On December 20, 2001, PRF filed this action for breach of contract in the Superior Court for Tippecanoe County, Indiana. PRF alleged that research conducted by Dr. Rossmann and other Purdue scientists under the PRF-Sterling Agreement contributed to the development of certain antiviral drugs, including pleconaril, for which Sterling and/or its successors had received commercial benefits, that SSBO France was the successor-in-interest to Sterling and/or had assumed its obligations under the Agreement, and that PRF was owed payments under the Agreement in connection with the development of pleconaril.8 On January 22, 2002, SSBO France removed the case to the United States District Court for the Northern District of Indiana; and, on February 14, 2002, it filed a motion to dismiss for lack of personal jurisdiction pursuant to Rule 12(b)(2) of the Federal Rules of Civil Procedure.

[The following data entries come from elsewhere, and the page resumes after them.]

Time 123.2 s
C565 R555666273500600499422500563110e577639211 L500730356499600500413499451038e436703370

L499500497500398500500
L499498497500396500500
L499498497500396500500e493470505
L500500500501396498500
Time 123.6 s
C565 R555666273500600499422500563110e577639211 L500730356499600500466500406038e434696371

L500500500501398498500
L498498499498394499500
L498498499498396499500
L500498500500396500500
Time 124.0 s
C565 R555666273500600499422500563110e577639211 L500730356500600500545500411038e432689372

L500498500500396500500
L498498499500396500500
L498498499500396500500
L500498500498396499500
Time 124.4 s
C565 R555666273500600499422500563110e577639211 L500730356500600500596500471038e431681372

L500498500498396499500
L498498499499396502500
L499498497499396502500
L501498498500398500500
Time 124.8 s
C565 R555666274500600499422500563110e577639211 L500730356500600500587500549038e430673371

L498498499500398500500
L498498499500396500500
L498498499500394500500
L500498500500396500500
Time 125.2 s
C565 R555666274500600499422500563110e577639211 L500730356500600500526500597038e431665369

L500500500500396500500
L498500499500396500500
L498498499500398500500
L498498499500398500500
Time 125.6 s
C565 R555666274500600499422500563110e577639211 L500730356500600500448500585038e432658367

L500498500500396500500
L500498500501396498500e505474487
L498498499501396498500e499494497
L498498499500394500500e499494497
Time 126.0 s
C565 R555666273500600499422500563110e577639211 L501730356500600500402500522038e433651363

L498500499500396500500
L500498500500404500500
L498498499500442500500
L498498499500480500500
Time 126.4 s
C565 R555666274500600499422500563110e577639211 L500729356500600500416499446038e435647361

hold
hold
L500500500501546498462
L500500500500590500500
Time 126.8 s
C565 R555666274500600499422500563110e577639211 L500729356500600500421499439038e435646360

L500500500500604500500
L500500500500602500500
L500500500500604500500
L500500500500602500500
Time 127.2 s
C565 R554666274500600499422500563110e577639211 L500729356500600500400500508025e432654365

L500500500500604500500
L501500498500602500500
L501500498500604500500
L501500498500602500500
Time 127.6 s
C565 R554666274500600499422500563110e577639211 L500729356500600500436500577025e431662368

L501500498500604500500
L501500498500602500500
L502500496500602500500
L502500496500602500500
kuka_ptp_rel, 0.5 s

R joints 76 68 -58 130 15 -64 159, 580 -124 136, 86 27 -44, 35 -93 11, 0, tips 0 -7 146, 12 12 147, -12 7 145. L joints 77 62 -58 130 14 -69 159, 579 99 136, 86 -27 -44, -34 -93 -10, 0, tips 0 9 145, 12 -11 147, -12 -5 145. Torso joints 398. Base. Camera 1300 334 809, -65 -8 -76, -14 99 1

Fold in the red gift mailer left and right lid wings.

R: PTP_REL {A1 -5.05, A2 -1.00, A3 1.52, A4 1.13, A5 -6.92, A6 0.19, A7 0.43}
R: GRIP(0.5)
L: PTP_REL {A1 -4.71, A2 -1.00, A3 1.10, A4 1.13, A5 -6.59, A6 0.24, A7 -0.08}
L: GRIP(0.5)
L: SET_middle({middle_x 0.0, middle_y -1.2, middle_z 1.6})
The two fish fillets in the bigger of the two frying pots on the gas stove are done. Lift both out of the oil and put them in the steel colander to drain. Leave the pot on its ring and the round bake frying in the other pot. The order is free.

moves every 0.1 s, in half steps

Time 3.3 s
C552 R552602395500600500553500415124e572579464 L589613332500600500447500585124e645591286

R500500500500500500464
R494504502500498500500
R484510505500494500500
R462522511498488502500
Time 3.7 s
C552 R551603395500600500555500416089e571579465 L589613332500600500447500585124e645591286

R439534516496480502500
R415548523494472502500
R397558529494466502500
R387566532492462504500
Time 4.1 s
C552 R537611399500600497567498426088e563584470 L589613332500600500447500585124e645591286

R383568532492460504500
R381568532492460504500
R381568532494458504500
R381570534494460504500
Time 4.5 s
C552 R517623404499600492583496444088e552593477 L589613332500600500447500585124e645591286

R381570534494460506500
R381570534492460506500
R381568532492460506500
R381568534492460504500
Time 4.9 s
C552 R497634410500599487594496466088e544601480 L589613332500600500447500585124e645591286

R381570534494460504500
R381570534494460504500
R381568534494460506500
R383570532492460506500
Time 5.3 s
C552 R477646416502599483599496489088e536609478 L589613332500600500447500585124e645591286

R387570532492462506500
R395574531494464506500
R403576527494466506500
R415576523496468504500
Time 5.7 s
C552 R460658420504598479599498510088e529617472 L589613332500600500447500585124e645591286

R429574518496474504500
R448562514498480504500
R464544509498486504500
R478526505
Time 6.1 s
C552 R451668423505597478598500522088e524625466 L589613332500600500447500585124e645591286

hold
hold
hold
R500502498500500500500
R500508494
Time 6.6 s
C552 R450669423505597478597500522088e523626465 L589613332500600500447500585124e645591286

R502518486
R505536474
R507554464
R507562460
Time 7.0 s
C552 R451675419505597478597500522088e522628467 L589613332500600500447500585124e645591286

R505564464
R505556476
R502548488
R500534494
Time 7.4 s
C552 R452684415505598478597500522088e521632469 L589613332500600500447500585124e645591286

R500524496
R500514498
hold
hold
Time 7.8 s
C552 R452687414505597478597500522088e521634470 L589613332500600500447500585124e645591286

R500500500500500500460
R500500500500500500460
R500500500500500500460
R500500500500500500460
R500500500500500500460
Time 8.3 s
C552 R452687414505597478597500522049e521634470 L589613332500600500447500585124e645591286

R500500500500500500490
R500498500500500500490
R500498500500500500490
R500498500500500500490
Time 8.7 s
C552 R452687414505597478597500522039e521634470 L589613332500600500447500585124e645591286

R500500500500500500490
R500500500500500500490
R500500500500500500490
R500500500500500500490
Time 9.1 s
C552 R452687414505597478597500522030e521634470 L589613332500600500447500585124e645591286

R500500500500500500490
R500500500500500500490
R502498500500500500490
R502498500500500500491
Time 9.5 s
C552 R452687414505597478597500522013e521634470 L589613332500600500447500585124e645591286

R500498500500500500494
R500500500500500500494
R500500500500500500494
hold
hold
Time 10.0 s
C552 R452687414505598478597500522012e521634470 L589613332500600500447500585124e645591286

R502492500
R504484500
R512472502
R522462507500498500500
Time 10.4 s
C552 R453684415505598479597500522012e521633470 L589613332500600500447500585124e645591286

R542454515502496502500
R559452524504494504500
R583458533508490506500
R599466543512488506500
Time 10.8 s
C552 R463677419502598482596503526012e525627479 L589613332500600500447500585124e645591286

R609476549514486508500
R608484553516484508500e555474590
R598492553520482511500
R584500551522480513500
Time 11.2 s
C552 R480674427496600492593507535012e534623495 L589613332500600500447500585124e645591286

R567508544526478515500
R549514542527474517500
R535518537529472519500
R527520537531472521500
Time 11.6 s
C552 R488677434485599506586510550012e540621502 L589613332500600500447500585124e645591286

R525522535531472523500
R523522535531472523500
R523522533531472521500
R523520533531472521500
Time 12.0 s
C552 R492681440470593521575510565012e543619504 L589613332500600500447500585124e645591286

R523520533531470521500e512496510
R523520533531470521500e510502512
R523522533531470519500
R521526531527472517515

On June 5, 2002, after the parties had conducted limited discovery relating to the jurisdictional issue, the district court dismissed PRF's complaint for lack of personal jurisdiction. The court first rejected PRF's argument that SSBO France is subject to specific jurisdiction in Indiana because, as Sterling's predecessor-in-interest, it is bound by Sterling's extensive contacts with Indiana in the formation and performance of the Agreement. See R.35 at 4. The court reasoned that, although personal jurisdiction may be imputed to a corporate successor in some instances, "when the predecessor and successor are parties to the assignment of a contract, the assignee does not automatically assume the assignor's contacts with the forum." Id. Because SSBO France purchased less than all of Sterling, the court concluded that it could not attribute Sterling's contacts to SSBO France. See id.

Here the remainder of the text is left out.